As a reminder, the first MetaStreet Journal article, released in November 2021, focused on valuation methodologies specifically from a lender’s point-of-view, looking at CryptoPunks and BAYC as case studies. This article formed the basis of how MetaStreet thinks about value (TL;DR - single price across a collection determined by a 30-day VWAP, which is then discounted to account for historical volatility and potential liquidation costs) and exposure (TL;DR - laddered maturity schedule to keep exposure below 50% of average weekly transaction volume). This methodology has proven to be both sufficiently conservative so as to not have experienced any defaults across 30M in lending volume since November, while still being aggressive enough to entice borrowers to come to the market.

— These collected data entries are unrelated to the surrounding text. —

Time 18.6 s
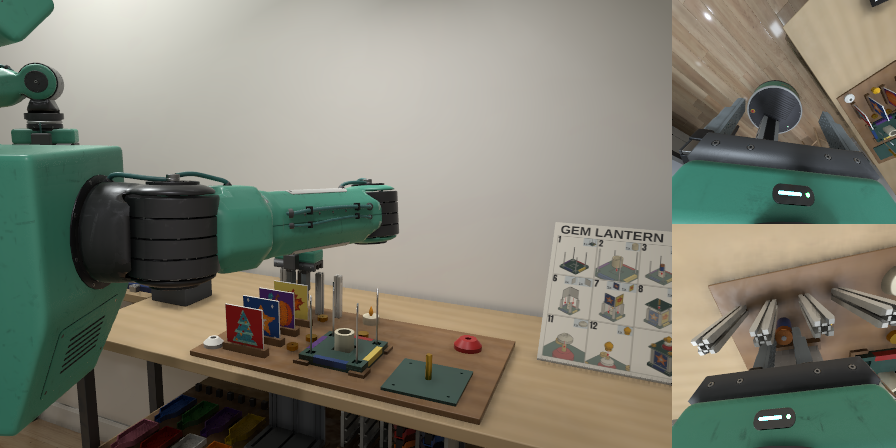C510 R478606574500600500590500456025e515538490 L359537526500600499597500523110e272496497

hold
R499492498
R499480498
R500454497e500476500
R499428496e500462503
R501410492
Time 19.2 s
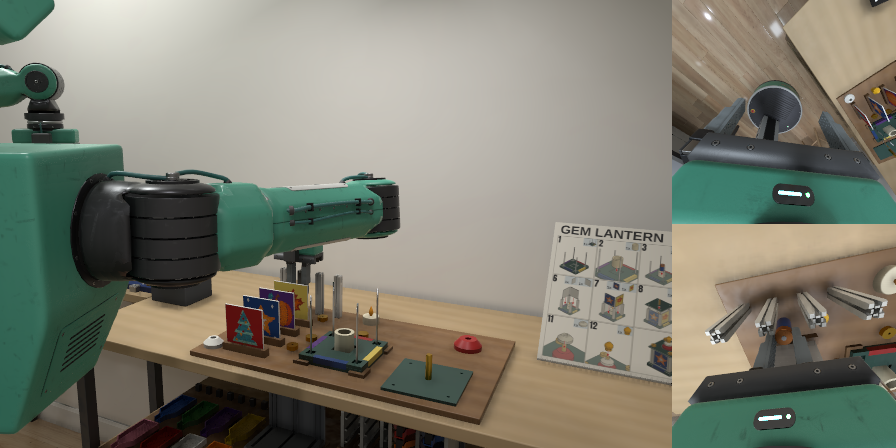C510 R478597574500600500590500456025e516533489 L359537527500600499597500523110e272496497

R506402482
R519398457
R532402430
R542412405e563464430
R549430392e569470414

However, since taking this initial, simplified valuation approach, there have been a number of new attempts to predict real-time values, at the individual token level, using machine learning models (NFTBank appears to be the leader in this space). While MetaStreet continues to focus on the downside (in a liquidation, nuances between traits and rarity are overshadowed by general market liquidity), the continued innovation in predictive valuation models for NFTs is hugely beneficial to all NFT infrastructure providers as well as general market participants attempting to wade through opaque data and thin trading volumes to determine what an NFT is worth. As such, we have begun to test ML models to attempt to refine our thinking on valuation. The balance of this article outlines this process.

“Floor” Price vs Individual Token Values

One of the primary differences between MetaStreet’s view on value vs an NFT investor’s view on value revolves around aggregate vs individual valuation. The MetaStreet protocol holds portfolios of NFT-backed promissory notes, so when considering value, liquidity is paramount. If values have declined below the amount of capital posted in exchange for the promissory note, this is indicative of a down market. In a down market, liquidity dries up. And if there is little / no liquidity from buyers, the only way to entice buying is through lowering price. MetaStreet must focus on the worst case scenario when considering value, which would be the market clearing price at which there is full liquidity to exit the size of the position maturing at that point in time.

Predictive Modeling: CryptoPunks

Determining the Dataset

As the oldest and most liquid NFT project, CryptoPunks are a good starting point for testing new valuation approaches. There were a total of 18,540 transactions since 2017, totaling volume of over 888,000 ETH. Below, we have a scatter plot of all the transactions since 2017. The prices are denominated in ETH with no cleaning or preprocessing applied.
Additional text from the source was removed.